1024-ary composite OAM shift keying for free-space optical communication system decoded by a two-step neural network.

The demand for high-dimensional encoding techniques for communication systems is increasing. Vortex beams carrying orbital angular momentum (OAM) provide new degrees of freedom for optical communication. In this study, we propose an approach for increasing the channel capacity of free-space optical communication systems by integrating superimposed orbital angular momentum (OAM) states and deep learning techniques. We generate composite vortex beams with topological charges ranging from -4 to 8 and radial coefficients ranging from 0 to 3. A phase difference among each OAM state is introduced to significantly increase the number of available superimposed states, achieving up to 1024-ary codes with distinct features. To accurately decode the high-dimensional codes, we propose a two-step convolutional neural network (CNN). The first step is to make a coarse classification of the codes, while the second step is to finely identify the code and achieve decoding.
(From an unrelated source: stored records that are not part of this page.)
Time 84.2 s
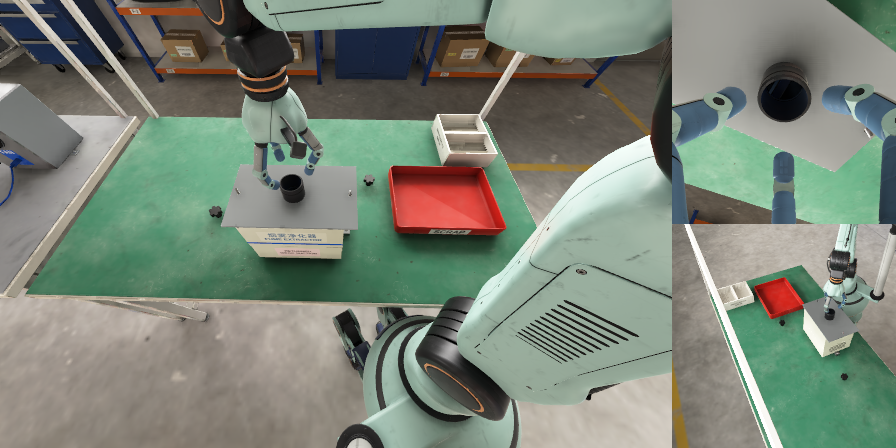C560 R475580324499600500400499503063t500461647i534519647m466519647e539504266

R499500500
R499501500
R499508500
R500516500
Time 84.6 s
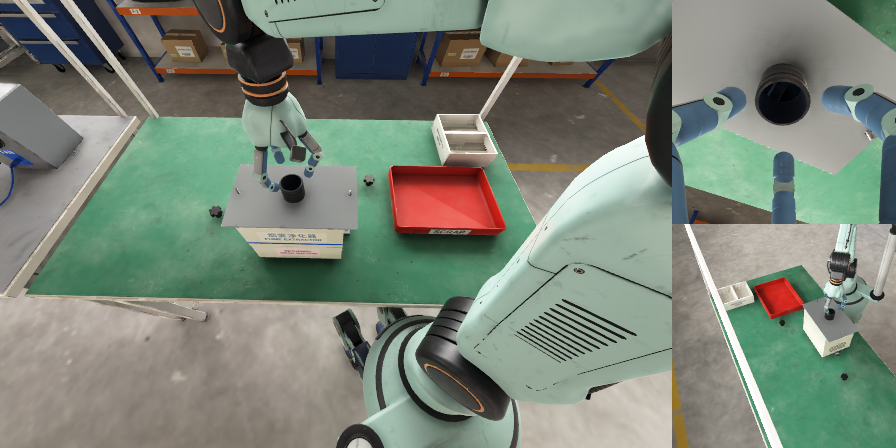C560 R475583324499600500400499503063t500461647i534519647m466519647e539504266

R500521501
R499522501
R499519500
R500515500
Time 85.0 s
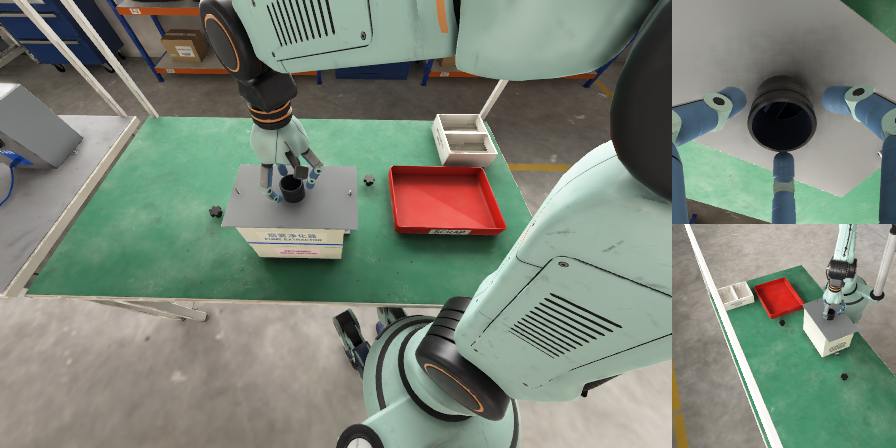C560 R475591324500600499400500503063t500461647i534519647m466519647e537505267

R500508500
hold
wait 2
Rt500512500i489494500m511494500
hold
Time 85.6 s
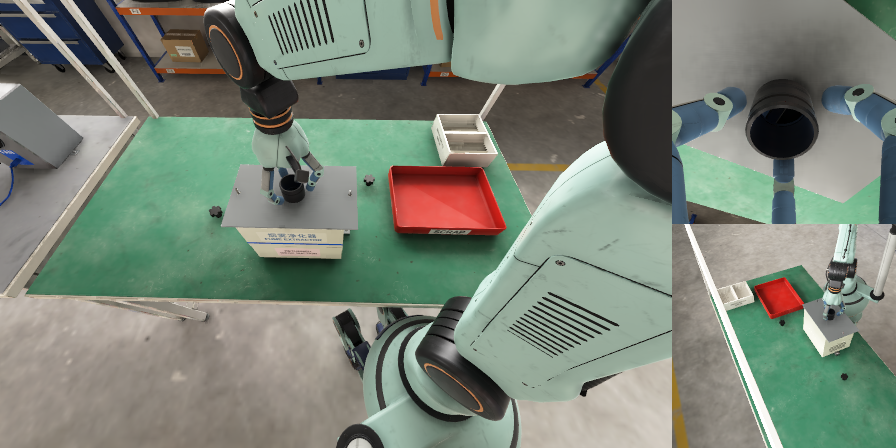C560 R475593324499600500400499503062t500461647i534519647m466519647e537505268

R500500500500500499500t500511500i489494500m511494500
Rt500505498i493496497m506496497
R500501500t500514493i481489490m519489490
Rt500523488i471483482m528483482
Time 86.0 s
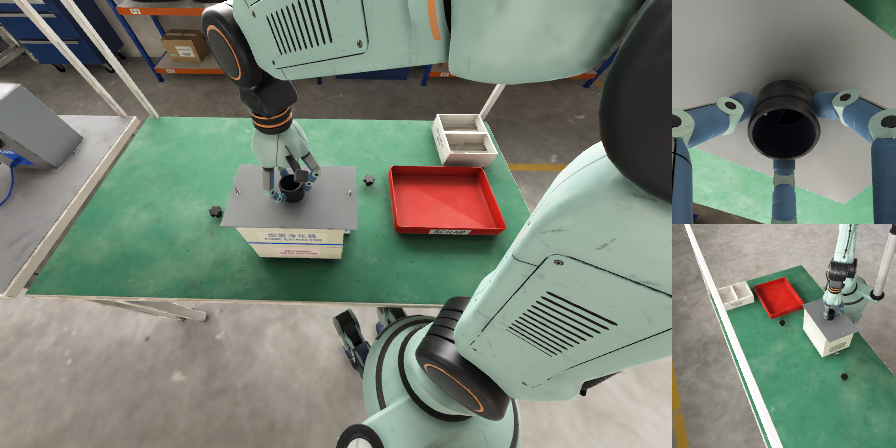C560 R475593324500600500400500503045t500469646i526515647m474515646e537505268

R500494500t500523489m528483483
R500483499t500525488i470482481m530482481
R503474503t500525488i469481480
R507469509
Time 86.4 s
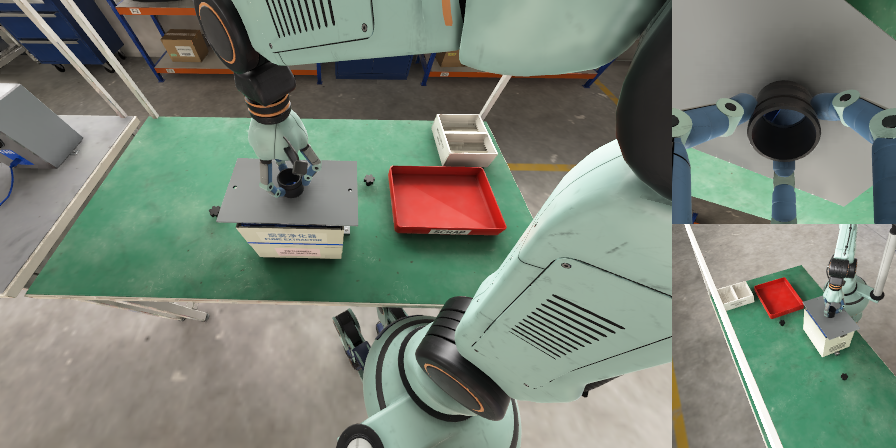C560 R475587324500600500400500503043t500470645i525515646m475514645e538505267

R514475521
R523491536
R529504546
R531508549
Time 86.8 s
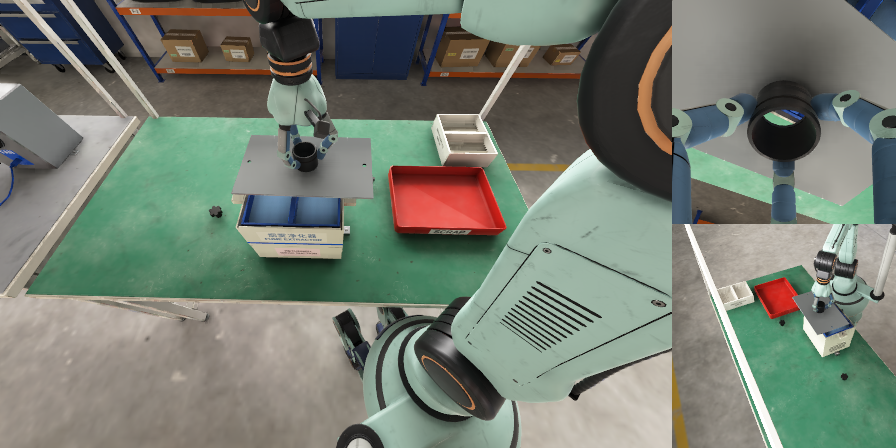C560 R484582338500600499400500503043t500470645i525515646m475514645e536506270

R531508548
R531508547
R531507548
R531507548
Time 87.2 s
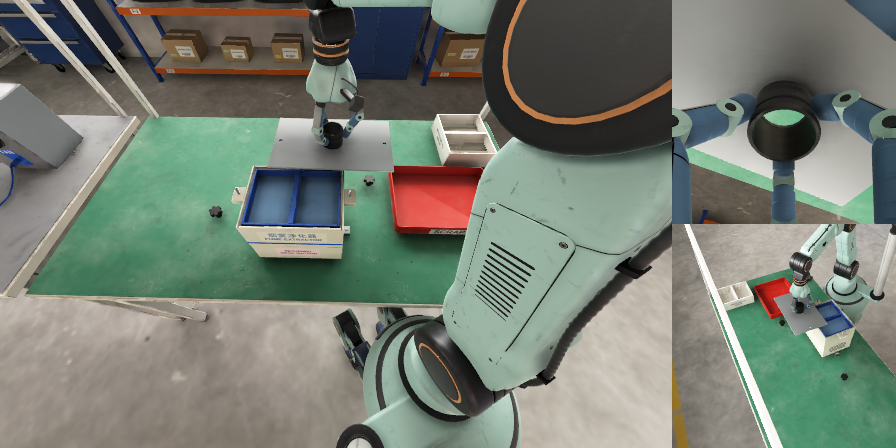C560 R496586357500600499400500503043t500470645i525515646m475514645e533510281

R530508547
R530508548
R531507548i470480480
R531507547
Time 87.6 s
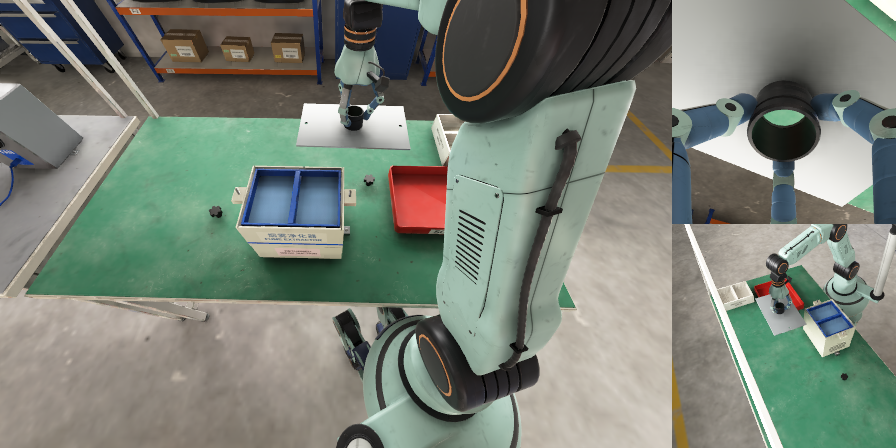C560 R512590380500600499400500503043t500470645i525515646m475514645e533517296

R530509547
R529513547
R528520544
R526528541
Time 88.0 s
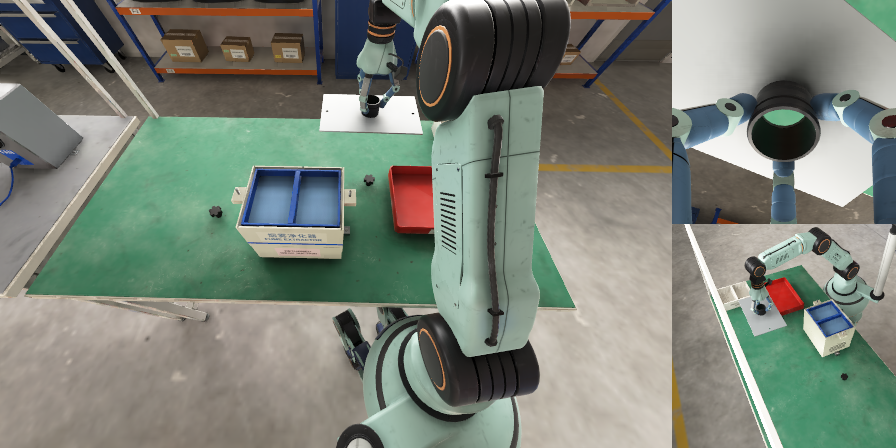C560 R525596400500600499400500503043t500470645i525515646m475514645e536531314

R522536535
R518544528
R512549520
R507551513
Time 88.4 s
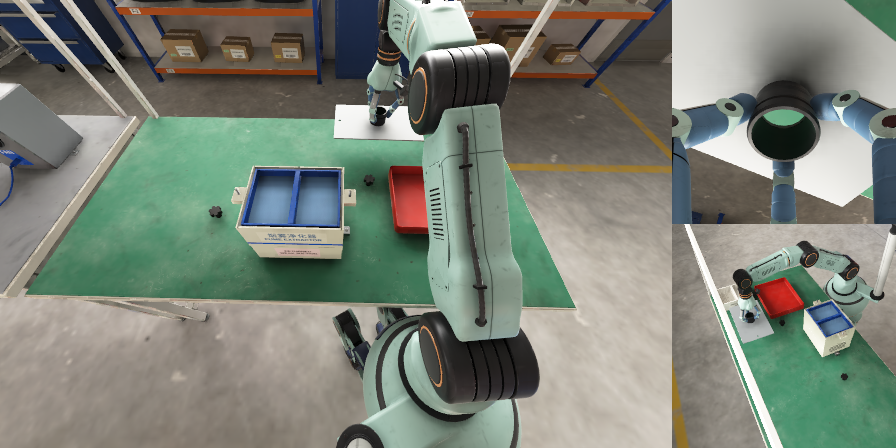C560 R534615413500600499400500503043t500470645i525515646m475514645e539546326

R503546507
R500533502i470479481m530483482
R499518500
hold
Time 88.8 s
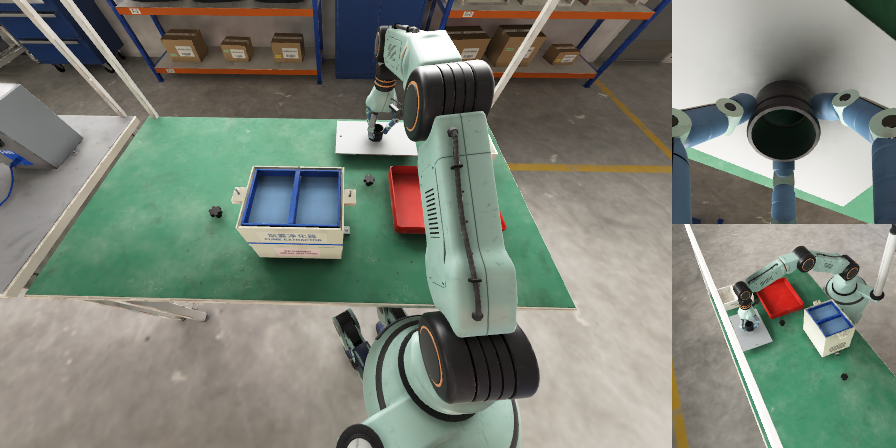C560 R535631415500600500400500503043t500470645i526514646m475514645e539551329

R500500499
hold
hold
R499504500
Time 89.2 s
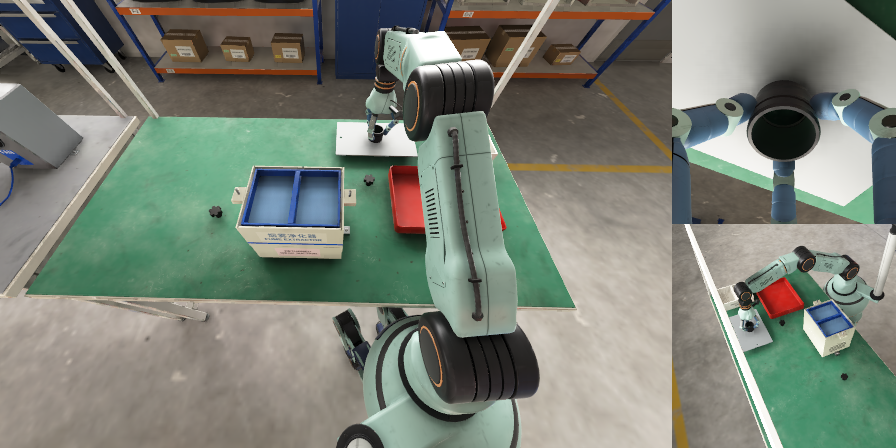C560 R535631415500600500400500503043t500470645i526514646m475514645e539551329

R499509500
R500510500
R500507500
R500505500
Our proposed method demonstrates 100% accuracy achieved for the coarse classification after 7 epochs, 100% accuracy achieved for the fine identification after 12 epochs, and 99.84% accuracy achieved for testing, which is much faster and more accurate than one-step decoding. To demonstrate the feasibility of our method, we successfully transmitted a 24-bit true-color Peppers image once with a resolution of 64 × 64 in the laboratory, yielding a bit error rate of 0.